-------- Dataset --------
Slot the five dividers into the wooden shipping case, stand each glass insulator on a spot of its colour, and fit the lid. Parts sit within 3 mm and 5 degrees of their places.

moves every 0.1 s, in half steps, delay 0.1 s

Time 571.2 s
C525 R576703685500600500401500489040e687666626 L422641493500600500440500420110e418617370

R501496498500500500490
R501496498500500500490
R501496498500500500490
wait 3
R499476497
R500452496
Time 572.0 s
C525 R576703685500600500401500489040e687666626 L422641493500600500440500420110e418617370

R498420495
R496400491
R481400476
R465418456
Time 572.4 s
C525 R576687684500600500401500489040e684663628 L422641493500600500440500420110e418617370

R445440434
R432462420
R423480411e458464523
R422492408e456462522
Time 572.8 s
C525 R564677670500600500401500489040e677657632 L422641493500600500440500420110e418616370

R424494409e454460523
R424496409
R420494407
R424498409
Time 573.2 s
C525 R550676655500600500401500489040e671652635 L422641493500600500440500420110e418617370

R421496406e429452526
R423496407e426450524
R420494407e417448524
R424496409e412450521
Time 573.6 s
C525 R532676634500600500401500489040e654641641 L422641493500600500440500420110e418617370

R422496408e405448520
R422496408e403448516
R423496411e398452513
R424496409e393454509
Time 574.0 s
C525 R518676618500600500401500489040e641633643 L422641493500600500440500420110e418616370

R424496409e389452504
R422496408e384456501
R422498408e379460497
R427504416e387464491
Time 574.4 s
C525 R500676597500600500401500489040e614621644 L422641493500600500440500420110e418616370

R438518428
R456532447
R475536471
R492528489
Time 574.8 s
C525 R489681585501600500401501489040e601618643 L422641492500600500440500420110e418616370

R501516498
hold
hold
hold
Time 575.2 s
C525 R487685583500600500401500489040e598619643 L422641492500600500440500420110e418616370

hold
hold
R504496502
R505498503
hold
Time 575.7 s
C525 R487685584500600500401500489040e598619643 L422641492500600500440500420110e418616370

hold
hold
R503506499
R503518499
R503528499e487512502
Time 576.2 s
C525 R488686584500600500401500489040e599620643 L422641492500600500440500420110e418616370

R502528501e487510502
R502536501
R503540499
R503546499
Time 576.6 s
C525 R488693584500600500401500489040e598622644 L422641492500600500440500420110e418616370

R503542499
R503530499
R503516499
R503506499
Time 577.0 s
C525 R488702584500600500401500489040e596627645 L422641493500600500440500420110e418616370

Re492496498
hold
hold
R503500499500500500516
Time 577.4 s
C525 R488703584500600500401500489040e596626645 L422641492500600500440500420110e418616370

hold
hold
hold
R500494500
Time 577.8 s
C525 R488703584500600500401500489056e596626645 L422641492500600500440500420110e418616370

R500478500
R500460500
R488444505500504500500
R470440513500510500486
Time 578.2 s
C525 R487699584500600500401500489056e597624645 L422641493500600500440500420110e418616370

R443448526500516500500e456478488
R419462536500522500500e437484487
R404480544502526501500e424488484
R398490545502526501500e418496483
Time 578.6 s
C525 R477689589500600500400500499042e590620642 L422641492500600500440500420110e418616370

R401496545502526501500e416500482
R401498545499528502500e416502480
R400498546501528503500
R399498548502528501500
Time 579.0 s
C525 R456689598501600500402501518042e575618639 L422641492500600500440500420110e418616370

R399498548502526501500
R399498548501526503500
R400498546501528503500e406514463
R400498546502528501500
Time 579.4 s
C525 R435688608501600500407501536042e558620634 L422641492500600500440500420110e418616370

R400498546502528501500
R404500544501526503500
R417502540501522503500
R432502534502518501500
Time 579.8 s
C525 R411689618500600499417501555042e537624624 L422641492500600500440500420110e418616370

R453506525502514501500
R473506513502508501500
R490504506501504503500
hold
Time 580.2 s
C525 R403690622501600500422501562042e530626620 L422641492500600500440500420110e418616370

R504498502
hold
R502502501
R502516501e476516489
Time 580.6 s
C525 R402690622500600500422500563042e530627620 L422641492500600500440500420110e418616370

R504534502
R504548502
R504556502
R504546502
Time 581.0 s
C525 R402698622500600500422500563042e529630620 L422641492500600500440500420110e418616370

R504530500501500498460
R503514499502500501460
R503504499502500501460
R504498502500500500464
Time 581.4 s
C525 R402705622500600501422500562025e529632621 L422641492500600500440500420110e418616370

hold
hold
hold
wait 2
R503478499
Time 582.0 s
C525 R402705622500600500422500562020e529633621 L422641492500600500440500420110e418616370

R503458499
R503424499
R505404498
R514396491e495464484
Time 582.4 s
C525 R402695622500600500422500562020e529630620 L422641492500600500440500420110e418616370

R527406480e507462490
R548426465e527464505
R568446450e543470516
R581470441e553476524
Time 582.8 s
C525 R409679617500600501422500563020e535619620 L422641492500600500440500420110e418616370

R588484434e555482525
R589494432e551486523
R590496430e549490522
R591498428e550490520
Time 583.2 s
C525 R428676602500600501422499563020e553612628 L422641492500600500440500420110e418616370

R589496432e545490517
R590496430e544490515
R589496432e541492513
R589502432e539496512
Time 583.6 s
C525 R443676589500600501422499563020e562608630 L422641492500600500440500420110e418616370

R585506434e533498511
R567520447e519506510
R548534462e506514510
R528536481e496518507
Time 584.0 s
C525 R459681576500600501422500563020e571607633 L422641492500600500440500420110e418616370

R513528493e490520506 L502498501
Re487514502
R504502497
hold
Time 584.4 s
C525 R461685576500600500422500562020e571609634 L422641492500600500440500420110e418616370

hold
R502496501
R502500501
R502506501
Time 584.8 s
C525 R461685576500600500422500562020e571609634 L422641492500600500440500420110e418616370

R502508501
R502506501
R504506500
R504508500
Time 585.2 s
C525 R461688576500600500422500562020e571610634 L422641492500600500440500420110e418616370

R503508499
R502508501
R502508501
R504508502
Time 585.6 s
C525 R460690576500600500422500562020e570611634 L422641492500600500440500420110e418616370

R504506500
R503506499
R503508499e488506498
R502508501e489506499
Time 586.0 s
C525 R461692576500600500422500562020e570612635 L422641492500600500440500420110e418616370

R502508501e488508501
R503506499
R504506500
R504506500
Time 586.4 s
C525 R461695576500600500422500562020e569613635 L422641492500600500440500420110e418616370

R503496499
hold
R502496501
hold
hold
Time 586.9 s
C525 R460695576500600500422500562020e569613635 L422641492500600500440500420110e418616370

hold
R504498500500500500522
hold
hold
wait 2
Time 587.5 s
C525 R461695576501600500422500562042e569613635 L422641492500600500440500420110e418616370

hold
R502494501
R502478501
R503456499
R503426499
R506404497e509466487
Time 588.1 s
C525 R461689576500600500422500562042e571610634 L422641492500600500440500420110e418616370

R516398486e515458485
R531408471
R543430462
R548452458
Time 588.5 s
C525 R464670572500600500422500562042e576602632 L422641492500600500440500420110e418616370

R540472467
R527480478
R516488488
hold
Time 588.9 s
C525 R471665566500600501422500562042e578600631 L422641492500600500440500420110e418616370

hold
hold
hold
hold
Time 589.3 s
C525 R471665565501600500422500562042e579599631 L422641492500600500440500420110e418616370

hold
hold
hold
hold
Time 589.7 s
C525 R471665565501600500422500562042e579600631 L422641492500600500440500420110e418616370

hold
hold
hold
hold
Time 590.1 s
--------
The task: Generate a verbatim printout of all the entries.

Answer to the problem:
Slot the five dividers into the wooden shipping case, stand each glass insulator on a spot of its colour, and fit the lid. Parts sit within 3 mm and 5 degrees of their places.

moves every 0.1 s, in half steps, delay 0.1 s

Time 571.2 s
C525 R576703685500600500401500489040e687666626 L422641493500600500440500420110e418617370

R501496498500500500490
R501496498500500500490
R501496498500500500490
wait 3
R499476497
R500452496
Time 572.0 s
C525 R576703685500600500401500489040e687666626 L422641493500600500440500420110e418617370

R498420495
R496400491
R481400476
R465418456
Time 572.4 s
C525 R576687684500600500401500489040e684663628 L422641493500600500440500420110e418617370

R445440434
R432462420
R423480411e458464523
R422492408e456462522
Time 572.8 s
C525 R564677670500600500401500489040e677657632 L422641493500600500440500420110e418616370

R424494409e454460523
R424496409
R420494407
R424498409
Time 573.2 s
C525 R550676655500600500401500489040e671652635 L422641493500600500440500420110e418617370

R421496406e429452526
R423496407e426450524
R420494407e417448524
R424496409e412450521
Time 573.6 s
C525 R532676634500600500401500489040e654641641 L422641493500600500440500420110e418617370

R422496408e405448520
R422496408e403448516
R423496411e398452513
R424496409e393454509
Time 574.0 s
C525 R518676618500600500401500489040e641633643 L422641493500600500440500420110e418616370

R424496409e389452504
R422496408e384456501
R422498408e379460497
R427504416e387464491
Time 574.4 s
C525 R500676597500600500401500489040e614621644 L422641493500600500440500420110e418616370

R438518428
R456532447
R475536471
R492528489
Time 574.8 s
C525 R489681585501600500401501489040e601618643 L422641492500600500440500420110e418616370

R501516498
hold
hold
hold
Time 575.2 s
C525 R487685583500600500401500489040e598619643 L422641492500600500440500420110e418616370

hold
hold
R504496502
R505498503
hold
Time 575.7 s
C525 R487685584500600500401500489040e598619643 L422641492500600500440500420110e418616370

hold
hold
R503506499
R503518499
R503528499e487512502
Time 576.2 s
C525 R488686584500600500401500489040e599620643 L422641492500600500440500420110e418616370

R502528501e487510502
R502536501
R503540499
R503546499
Time 576.6 s
C525 R488693584500600500401500489040e598622644 L422641492500600500440500420110e418616370

R503542499
R503530499
R503516499
R503506499
Time 577.0 s
C525 R488702584500600500401500489040e596627645 L422641493500600500440500420110e418616370

Re492496498
hold
hold
R503500499500500500516
Time 577.4 s
C525 R488703584500600500401500489040e596626645 L422641492500600500440500420110e418616370

hold
hold
hold
R500494500
Time 577.8 s
C525 R488703584500600500401500489056e596626645 L422641492500600500440500420110e418616370

R500478500
R500460500
R488444505500504500500
R470440513500510500486
Time 578.2 s
C525 R487699584500600500401500489056e597624645 L422641493500600500440500420110e418616370

R443448526500516500500e456478488
R419462536500522500500e437484487
R404480544502526501500e424488484
R398490545502526501500e418496483
Time 578.6 s
C525 R477689589500600500400500499042e590620642 L422641492500600500440500420110e418616370

R401496545502526501500e416500482
R401498545499528502500e416502480
R400498546501528503500
R399498548502528501500
Time 579.0 s
C525 R456689598501600500402501518042e575618639 L422641492500600500440500420110e418616370

R399498548502526501500
R399498548501526503500
R400498546501528503500e406514463
R400498546502528501500
Time 579.4 s
C525 R435688608501600500407501536042e558620634 L422641492500600500440500420110e418616370

R400498546502528501500
R404500544501526503500
R417502540501522503500
R432502534502518501500
Time 579.8 s
C525 R411689618500600499417501555042e537624624 L422641492500600500440500420110e418616370

R453506525502514501500
R473506513502508501500
R490504506501504503500
hold
Time 580.2 s
C525 R403690622501600500422501562042e530626620 L422641492500600500440500420110e418616370

R504498502
hold
R502502501
R502516501e476516489
Time 580.6 s
C525 R402690622500600500422500563042e530627620 L422641492500600500440500420110e418616370

R504534502
R504548502
R504556502
R504546502
Time 581.0 s
C525 R402698622500600500422500563042e529630620 L422641492500600500440500420110e418616370

R504530500501500498460
R503514499502500501460
R503504499502500501460
R504498502500500500464
Time 581.4 s
C525 R402705622500600501422500562025e529632621 L422641492500600500440500420110e418616370

hold
hold
hold
wait 2
R503478499
Time 582.0 s
C525 R402705622500600500422500562020e529633621 L422641492500600500440500420110e418616370

R503458499
R503424499
R505404498
R514396491e495464484
Time 582.4 s
C525 R402695622500600500422500562020e529630620 L422641492500600500440500420110e418616370

R527406480e507462490
R548426465e527464505
R568446450e543470516
R581470441e553476524
Time 582.8 s
C525 R409679617500600501422500563020e535619620 L422641492500600500440500420110e418616370

R588484434e555482525
R589494432e551486523
R590496430e549490522
R591498428e550490520
Time 583.2 s
C525 R428676602500600501422499563020e553612628 L422641492500600500440500420110e418616370

R589496432e545490517
R590496430e544490515
R589496432e541492513
R589502432e539496512
Time 583.6 s
C525 R443676589500600501422499563020e562608630 L422641492500600500440500420110e418616370

R585506434e533498511
R567520447e519506510
R548534462e506514510
R528536481e496518507
Time 584.0 s
C525 R459681576500600501422500563020e571607633 L422641492500600500440500420110e418616370

R513528493e490520506 L502498501
Re487514502
R504502497
hold
Time 584.4 s
C525 R461685576500600500422500562020e571609634 L422641492500600500440500420110e418616370

hold
R502496501
R502500501
R502506501
Time 584.8 s
C525 R461685576500600500422500562020e571609634 L422641492500600500440500420110e418616370

R502508501
R502506501
R504506500
R504508500
Time 585.2 s
C525 R461688576500600500422500562020e571610634 L422641492500600500440500420110e418616370

R503508499
R502508501
R502508501
R504508502
Time 585.6 s
C525 R460690576500600500422500562020e570611634 L422641492500600500440500420110e418616370

R504506500
R503506499
R503508499e488506498
R502508501e489506499
Time 586.0 s
C525 R461692576500600500422500562020e570612635 L422641492500600500440500420110e418616370

R502508501e488508501
R503506499
R504506500
R504506500
Time 586.4 s
C525 R461695576500600500422500562020e569613635 L422641492500600500440500420110e418616370

R503496499
hold
R502496501
hold
hold
Time 586.9 s
C525 R460695576500600500422500562020e569613635 L422641492500600500440500420110e418616370

hold
R504498500500500500522
hold
hold
wait 2
Time 587.5 s
C525 R461695576501600500422500562042e569613635 L422641492500600500440500420110e418616370

hold
R502494501
R502478501
R503456499
R503426499
R506404497e509466487
Time 588.1 s
C525 R461689576500600500422500562042e571610634 L422641492500600500440500420110e418616370

R516398486e515458485
R531408471
R543430462
R548452458
Time 588.5 s
C525 R464670572500600500422500562042e576602632 L422641492500600500440500420110e418616370

R540472467
R527480478
R516488488
hold
Time 588.9 s
C525 R471665566500600501422500562042e578600631 L422641492500600500440500420110e418616370

hold
hold
hold
hold
Time 589.3 s
C525 R471665565501600500422500562042e579599631 L422641492500600500440500420110e418616370

hold
hold
hold
hold
Time 589.7 s
C525 R471665565501600500422500562042e579600631 L422641492500600500440500420110e418616370

hold
hold
hold
hold
Time 590.1 s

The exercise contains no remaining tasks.